Are you unsure what the EU GDPR means for your B2B marketing data?

Get your common questions answered here.

Below is our informed interpretation of the EU General Data Protection Regulation and its effect on B2B email marketing. This page is designed to help you better understand the legal terms you will find in the GDPR, although we would encourage you to read the text for yourself to see exactly how it applies to your business.

Here are some of the most common questions we have received from our clients around the GDPR, along with their answers. If you have any other questions, please get in touch and a CommuniGator marketing automation expert will be happy to advise you.

What you need to know

services

GDPR Penalties

20 Million Euros or 4% of annual global turnover (whichever is higher)
services

Who does GDPR apply to?

Applies to all companies that process personal data of individuals in the EU.

services

GDPR Changes

You must obtain personal data through a clear consent procedure

1. How does the right to be forgotten work in principle?
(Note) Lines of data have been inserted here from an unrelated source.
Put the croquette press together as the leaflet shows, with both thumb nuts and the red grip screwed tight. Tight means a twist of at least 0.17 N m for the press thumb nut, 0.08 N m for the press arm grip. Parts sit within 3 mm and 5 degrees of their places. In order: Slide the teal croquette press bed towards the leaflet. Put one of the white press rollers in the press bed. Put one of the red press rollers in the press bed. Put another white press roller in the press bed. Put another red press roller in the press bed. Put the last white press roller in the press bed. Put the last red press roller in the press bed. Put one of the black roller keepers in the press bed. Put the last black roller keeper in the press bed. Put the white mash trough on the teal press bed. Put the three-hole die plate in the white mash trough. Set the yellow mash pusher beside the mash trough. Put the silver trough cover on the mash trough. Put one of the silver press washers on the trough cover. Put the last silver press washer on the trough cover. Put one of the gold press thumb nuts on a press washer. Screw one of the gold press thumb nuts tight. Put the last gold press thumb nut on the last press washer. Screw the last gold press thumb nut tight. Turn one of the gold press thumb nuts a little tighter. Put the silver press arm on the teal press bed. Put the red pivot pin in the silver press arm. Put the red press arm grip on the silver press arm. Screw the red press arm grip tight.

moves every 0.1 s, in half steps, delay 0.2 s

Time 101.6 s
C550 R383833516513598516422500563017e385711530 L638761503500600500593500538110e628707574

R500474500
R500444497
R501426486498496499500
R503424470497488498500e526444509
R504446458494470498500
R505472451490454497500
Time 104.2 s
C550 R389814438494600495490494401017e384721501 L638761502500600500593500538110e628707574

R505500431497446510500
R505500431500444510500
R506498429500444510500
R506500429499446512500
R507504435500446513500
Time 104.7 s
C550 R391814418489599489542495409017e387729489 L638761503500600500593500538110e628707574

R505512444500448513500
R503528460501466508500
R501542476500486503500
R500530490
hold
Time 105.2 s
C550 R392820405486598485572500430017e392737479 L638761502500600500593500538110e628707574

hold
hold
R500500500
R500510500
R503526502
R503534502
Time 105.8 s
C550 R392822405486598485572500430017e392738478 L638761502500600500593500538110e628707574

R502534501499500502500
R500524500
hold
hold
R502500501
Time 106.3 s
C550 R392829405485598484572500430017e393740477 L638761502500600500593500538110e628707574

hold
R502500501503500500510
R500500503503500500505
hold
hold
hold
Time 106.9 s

If an individual exercises their right to be forgotten, the data controller must take reasonable steps to inform all parties in the supply chain who are processing the subject’s personal data about the erasure. However, unsubscribing or opting-out from marketing communications is different from the right to be forgotten. In the case of an individual no longer wanting to receive direct marketing communications, an organisation should retain their personal data information as long as necessary in an ‘unsubscribe’ file, making sure all parties in the supply chain are aware.

The right to be forgotten doesn’t mean you have to delete your existing suppression files either. These will still be required to make sure you do not contact those people that have asked you not to get in touch, and is a separate requirement. This means organisations will be able to retain customer information to contact them about safety or product recall concerns even if that customer has exercised the right to be forgotten.
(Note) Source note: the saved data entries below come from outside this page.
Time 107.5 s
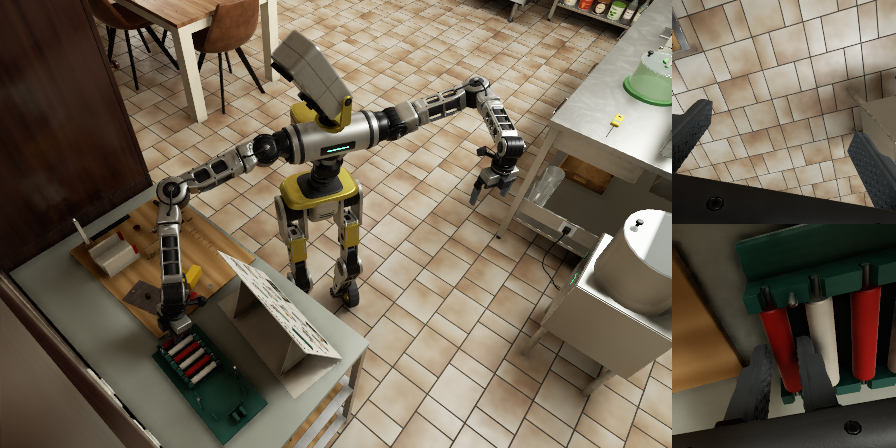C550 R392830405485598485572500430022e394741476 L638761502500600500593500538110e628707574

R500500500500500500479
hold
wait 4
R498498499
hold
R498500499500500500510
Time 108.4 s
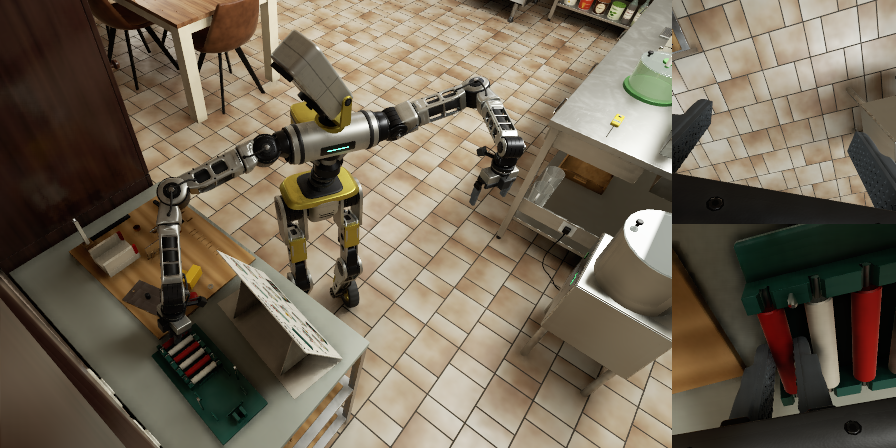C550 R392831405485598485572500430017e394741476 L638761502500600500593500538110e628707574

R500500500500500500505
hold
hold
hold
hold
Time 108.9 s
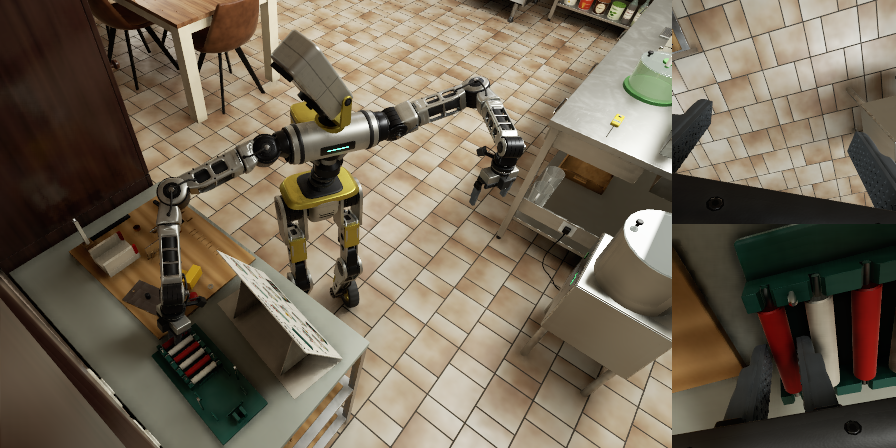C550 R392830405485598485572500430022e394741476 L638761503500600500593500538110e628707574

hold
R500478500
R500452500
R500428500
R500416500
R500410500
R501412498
2. How does the right to data portability work in practice?

The right to data portability only applies where the data processing is based on content, carried out by automatic means and the data subject has provided the information. In practice, it will only apply to cases where the customer switches providers, such as social media services or utilities.

3. What about Subject Access Requests?

Individuals have the right to obtain the personal data held about them free of charge the first time. For any further copies, organisations can charge a ‘reasonable fee’. Organisations are also within their right to refuse to answer a subject access request if it is malicious in nature.

4. Will the EU GDPR be applicable to legacy consent of customers?

As far as we are aware, the EU GDPR WILL NOT be applicable to legacy consent of customers. We would suggest reconfirming their consent to be on the safe side or check with the Information Commissioner’s Office for further guidance.

5. What does “retaining data for as long as it is relevant” actually mean?

This principle is a storage limitation principle in the new regulation. The ICO has produced guidance on the current principle here.

6. How frequently would you suggest consumer consent should be refreshed, if at all?

As far as we are aware, you do not necessarily have to get refreshing consent, but you do have to offer subjects the opportunity to opt out. The ICO will be publishing new guidance on this soon.

7. Will digital tracking techniques need to be more transparent now?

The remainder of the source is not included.